Over the years, I have posted a number of comments (e.g., here and here) on the benefits and threats posed by A.I. That's probably because my dissertation used rudimentary A.I. techniques, and I've had an intense interest in the subject for many, many years. I began as a utopian, believing that A.I. would be a wonder-technology. But I've slowly evolved into a distopian, recognizing that A.I. will displace tens, if not hundreds of millions of blue and white-collar workers, not to mention threats to humans for many other reasons. I am not, however, a Luddite, and further recognize that A.I. will be here sooner than we think and will provide enormous benefits. We must put safeguards into place so that it integrates with our society in only moderately disruptive ways.

Because machine intelligence is a learning activity, much of what A.I. is will be based on the massive data sets from which it learns. Kristian Hammond writes:
We tend to think of machines, in particular smart machines, as somehow cold, calculating and unbiased. We believe that self-driving cars will have no preference during life or death decisions between the driver and a random pedestrian. We trust that smart systems performing credit assessments will ignore everything except the genuinely impactful metrics, such as income and FICO scores. And we understand that learning systems will always converge on ground truth because unbiased algorithms drive them.

For some of us, this is a bug: Machines should not be empathetic outside of their rigid point of view. For others, it is a feature: They should be freed of human bias. But in the middle, there is the view they will be objective.

Of course, nothing could be further from the truth. The reality is that not only are very few intelligent systems genuinely unbiased, but there are multiple sources for bias. These sources include the data we use to train systems, our interactions with them in the “wild,” emergent bias, similarity bias and the bias of conflicting goals. Most of these sources go unnoticed. But as we build and deploy intelligent systems, it is vital to understand them so we can design with awareness and hopefully avoid potential problems.
It is, of course, nearly impossible to eliminate the subtle bias that creeps into any machine learning system based on the big data it uses. As long as the bias is unintentional, we can use such systems without major difficulty.

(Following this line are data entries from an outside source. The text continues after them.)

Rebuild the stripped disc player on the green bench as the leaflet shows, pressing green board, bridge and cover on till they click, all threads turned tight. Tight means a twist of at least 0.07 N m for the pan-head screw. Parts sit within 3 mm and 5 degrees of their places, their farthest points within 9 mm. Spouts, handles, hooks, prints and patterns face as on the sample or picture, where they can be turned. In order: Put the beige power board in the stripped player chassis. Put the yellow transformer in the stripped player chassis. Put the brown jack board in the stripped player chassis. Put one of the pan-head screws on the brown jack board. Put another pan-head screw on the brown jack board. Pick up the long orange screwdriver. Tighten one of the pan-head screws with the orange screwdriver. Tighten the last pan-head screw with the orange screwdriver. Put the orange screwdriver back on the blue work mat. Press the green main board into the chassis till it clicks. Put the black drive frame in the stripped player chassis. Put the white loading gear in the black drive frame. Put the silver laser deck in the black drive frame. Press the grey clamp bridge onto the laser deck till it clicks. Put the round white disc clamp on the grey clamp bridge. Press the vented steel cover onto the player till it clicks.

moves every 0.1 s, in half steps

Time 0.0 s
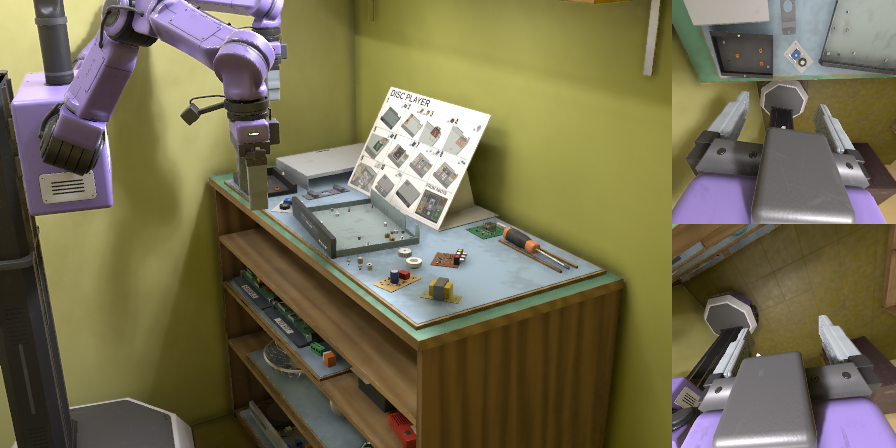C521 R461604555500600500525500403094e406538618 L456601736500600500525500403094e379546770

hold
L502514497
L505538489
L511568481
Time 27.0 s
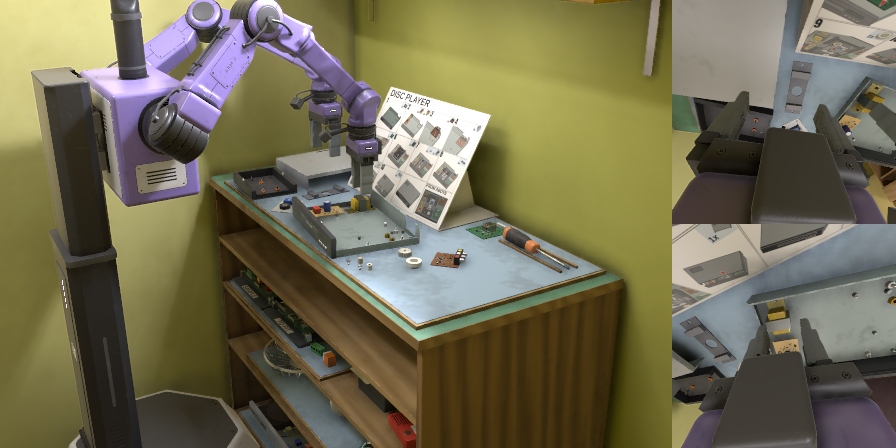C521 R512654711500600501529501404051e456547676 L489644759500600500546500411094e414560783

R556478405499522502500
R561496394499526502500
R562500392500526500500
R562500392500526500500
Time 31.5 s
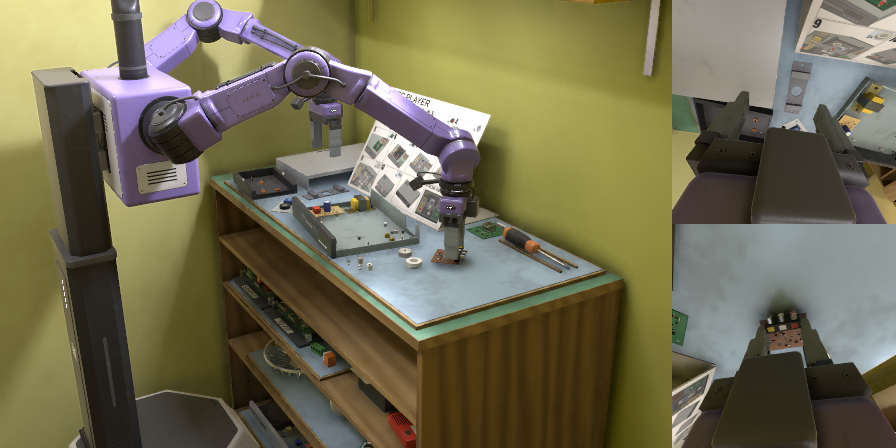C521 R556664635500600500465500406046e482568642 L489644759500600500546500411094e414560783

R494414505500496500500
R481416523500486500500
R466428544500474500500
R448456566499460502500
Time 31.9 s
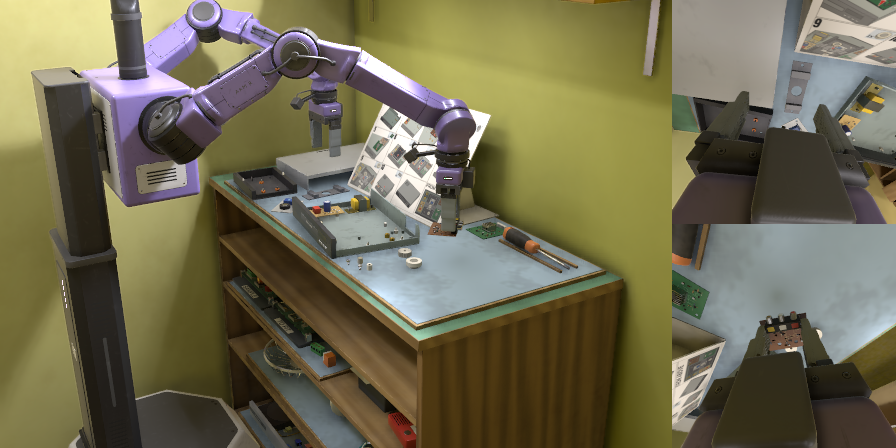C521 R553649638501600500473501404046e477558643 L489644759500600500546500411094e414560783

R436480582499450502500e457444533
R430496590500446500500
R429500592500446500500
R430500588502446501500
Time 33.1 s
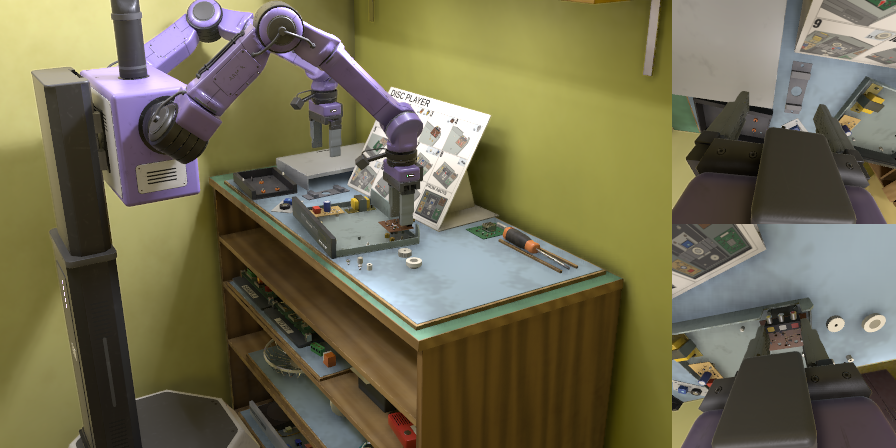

What worries me is that some of these A.I. systems will access big data that has an intentional bias. As a consequence, the patterns that the A.I. recognizes will be skewed, the recommendations/judgements that it makes will be slanted for political purposes, and as our reliance on such systems grow (and it surely will grow), the damage that the A.I. does will begin to become dangerous.

It is highly likely that machine learning systems will be used to assess the success and/or failure of many societal systems—healthcare, education, social services, human impact on the environment, the justice system, and many others. It is critically important for these A.I.s to have access to all data, not just the data that is deemed politically correct or data that support the party in power at the moment.